Today’s study measured two frequencies of stimulation in the cocaine challenge. Scientists found that high-frequency DBS (130 Hz) suppressed the mice’s hyperactivity only temporarily, but low-frequency DBS (12 Hz), combined with a synthetic compound that blocks some dopamine receptors, made the mice behave normally. The study’s authors say they sought to develop a modified form of DBS therapy that would mimic the effects of optogenetic treatments, which allow scientists to control neurons with light.

Optogenetics has shown promise as a potential treatment for cocaine and alcohol addiction, but the techniques remain too risky to test on humans. Optogenetics is widely used in mice, which are genetically engineered to have certain neurons with light-sensitive proteins.

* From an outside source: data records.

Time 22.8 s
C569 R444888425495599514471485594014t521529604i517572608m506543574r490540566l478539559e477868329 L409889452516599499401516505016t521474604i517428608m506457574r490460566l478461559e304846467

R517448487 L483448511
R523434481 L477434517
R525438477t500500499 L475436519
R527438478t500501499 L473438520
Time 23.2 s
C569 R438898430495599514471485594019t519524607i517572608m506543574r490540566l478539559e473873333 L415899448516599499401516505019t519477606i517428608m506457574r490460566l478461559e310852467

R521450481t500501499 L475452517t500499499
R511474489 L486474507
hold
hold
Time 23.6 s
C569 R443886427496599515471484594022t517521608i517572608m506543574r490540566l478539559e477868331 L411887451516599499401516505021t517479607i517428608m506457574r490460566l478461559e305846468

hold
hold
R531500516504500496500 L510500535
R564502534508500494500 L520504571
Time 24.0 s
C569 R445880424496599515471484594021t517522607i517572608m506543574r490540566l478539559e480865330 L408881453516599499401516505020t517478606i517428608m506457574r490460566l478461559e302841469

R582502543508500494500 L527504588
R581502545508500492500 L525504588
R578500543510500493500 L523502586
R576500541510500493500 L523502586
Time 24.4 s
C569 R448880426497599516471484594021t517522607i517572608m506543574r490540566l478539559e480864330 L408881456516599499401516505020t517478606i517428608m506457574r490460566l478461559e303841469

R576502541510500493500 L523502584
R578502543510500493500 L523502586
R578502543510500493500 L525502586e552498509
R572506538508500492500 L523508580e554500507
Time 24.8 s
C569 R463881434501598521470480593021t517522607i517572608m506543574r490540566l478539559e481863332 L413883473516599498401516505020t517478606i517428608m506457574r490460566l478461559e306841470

These proteins, called opsins, make the neurons fire when a scientist shines a laser beam on them. Though optogenetics has made the jump to other primates, figuring out how to implant opsins isn’t easy. So neuroscience professor Christian Luescher and his colleagues at the University of Geneva decided to mimic the effect with existing technology: deep brain stimulation. Previous studies have examined the potential for DBS to cure addiction, but the disease is highly complex, and there’s still uncertainty over which parts of the brain to target with electric stimulation.

Experts say new therapy is "promising."

"What we would like to argue is you need a strong rationale," says Luescher, one of the study’s authors. "You need to know exactly what you need to achieve if you want to have a successful new therapy and a new indication for DBS."

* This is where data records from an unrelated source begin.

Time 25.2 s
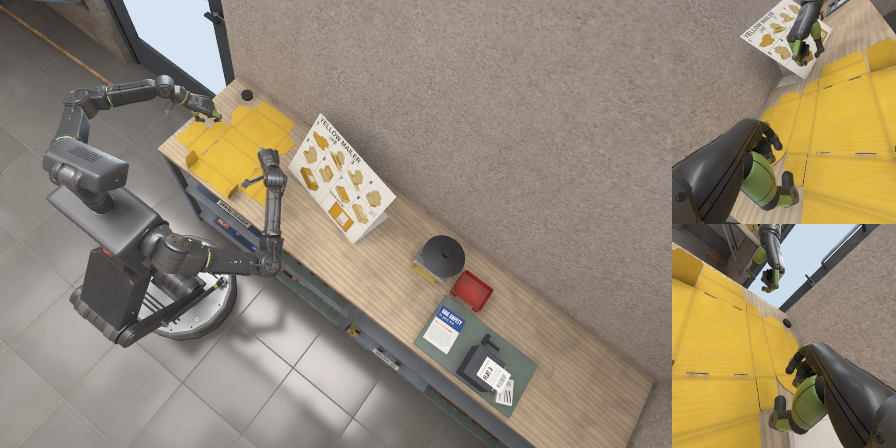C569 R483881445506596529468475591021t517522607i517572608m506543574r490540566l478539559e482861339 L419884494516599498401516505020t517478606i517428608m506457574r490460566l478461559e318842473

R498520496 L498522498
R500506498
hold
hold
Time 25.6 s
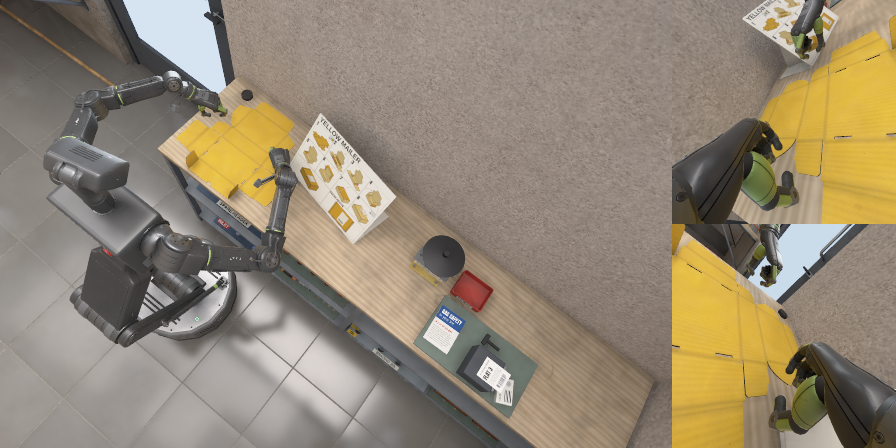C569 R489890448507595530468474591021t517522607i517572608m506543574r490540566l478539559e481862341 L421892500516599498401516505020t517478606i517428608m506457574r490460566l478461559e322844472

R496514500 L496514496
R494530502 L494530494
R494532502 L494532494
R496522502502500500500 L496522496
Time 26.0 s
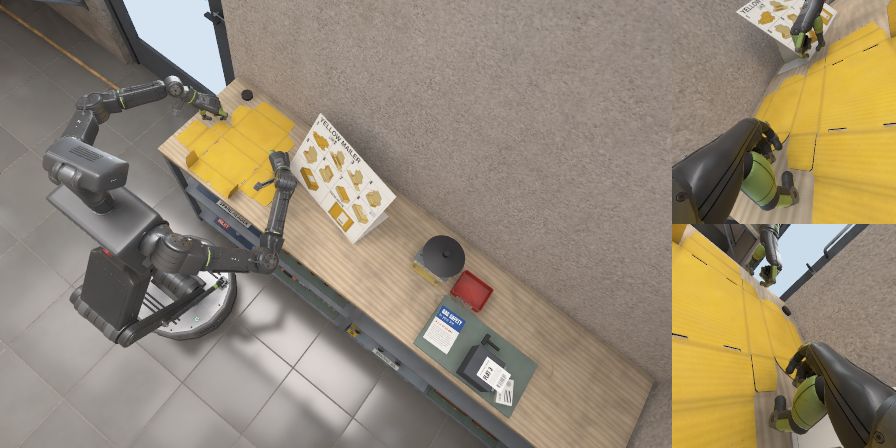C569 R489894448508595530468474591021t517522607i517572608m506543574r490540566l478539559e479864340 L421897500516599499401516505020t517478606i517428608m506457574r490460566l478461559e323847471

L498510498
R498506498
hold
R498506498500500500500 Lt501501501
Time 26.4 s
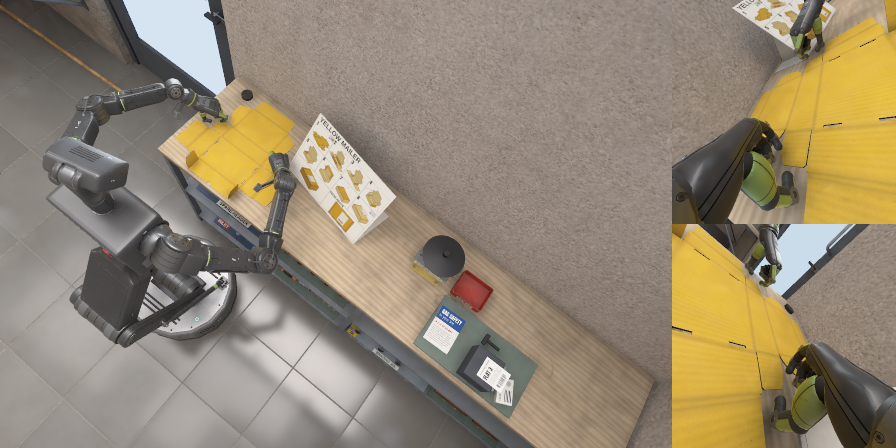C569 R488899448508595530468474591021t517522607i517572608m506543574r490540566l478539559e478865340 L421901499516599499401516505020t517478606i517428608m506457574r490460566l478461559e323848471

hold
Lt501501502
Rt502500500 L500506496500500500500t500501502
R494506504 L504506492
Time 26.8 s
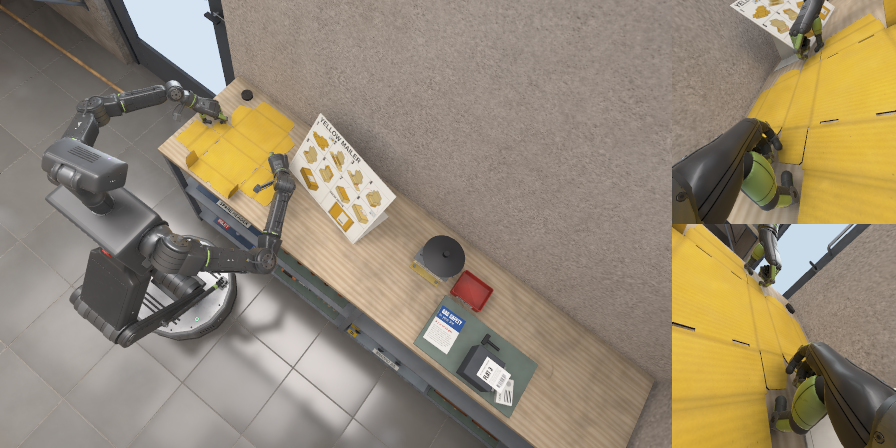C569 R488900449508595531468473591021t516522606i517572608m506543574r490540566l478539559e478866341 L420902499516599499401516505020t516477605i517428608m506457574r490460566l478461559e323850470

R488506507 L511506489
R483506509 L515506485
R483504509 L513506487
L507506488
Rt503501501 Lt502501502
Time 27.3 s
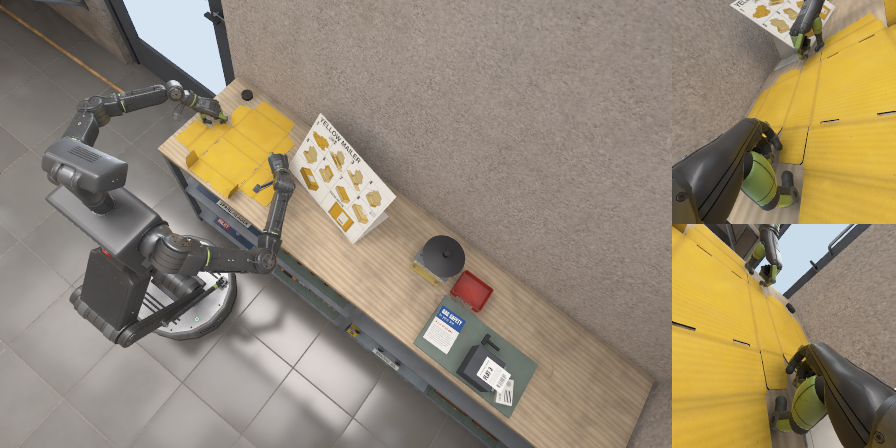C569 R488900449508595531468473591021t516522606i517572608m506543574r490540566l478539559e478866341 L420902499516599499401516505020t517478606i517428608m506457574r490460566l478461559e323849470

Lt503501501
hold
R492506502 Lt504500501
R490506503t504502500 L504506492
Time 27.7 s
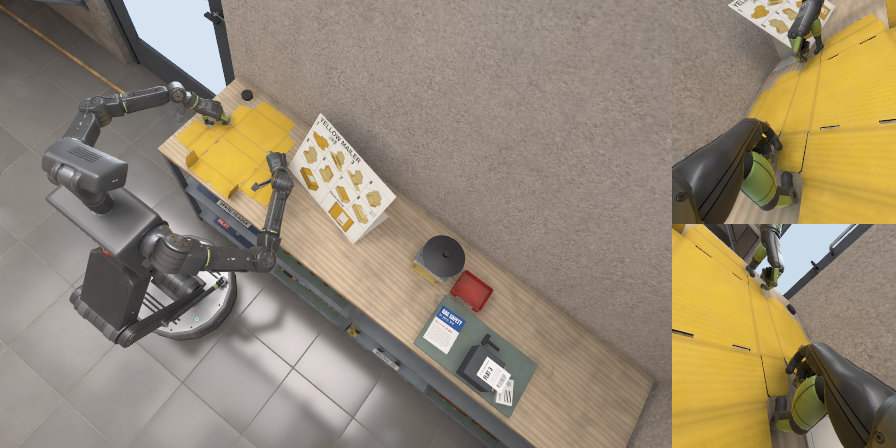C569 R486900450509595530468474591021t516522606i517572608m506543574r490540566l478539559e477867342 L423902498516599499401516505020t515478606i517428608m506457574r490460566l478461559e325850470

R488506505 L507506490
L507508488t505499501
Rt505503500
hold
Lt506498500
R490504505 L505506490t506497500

In their study, Luescher and his colleagues found that when applied on their own, neither low-frequency DBS nor the synthetic compound, SCH 23390, had any effect on the cocaine-related behavior of the mice. When they were used together, though, the mice began behaving more normally within 24 hours.

Michael Stefanik, an postdoctoral research associate at Rosalind Franklin University, describes the findings as "promising," though he says more work is needed to determine whether it could have meaningful implications for drug addicts.

"Addiction is certainly much more complex than one behavior model that they’re using to present here," says Stefanik, who co-authored a paper on optogenetics and cocaine addiction, and was not involved in today’s study. "When you look at addiction as a whole, it’s really heterogeneous in terms of brain regions, in terms of the cells that are involved. The model is informative... but it doesn’t model all aspects of an addict’s life."

There’s also the formidable challenge of applying the technique to humans, whose brains are of course far more complex than those of mice. That caveat alone draws sharper skepticism from other experts.

"I wish I had one dollar for every animal study that promised to lead to a breakthrough treatment."

"I wish I had one dollar for every animal study that promised to lead to a breakthrough treatment for addiction [and] hasn't," Wayne Hall, a professor at the University of Queensland in Australia, said in an email. Hall, who has raised concerns over testing DBS on drug addicts in the past, also questions the long-term effectiveness of the therapy described in today’s study. "Addicted individuals cannot get access to less expensive treatments that work now," he adds. "Why waste money developing an even more expensive one that almost no one will... be able to use?"

Luescher acknowledges the limitations of his study and concedes that DBS is still far from mainstream. But he believes the therapy put forth today could nevertheless mark an important first step in treating addiction at its source.

"It’s not going to be a treatment for the masses, because it’s expensive and it’s quite challenging," he says. "You need a surgeon, you need a neurologist... these [DBS implants] are not cheap. But for some people, this may really be the solution."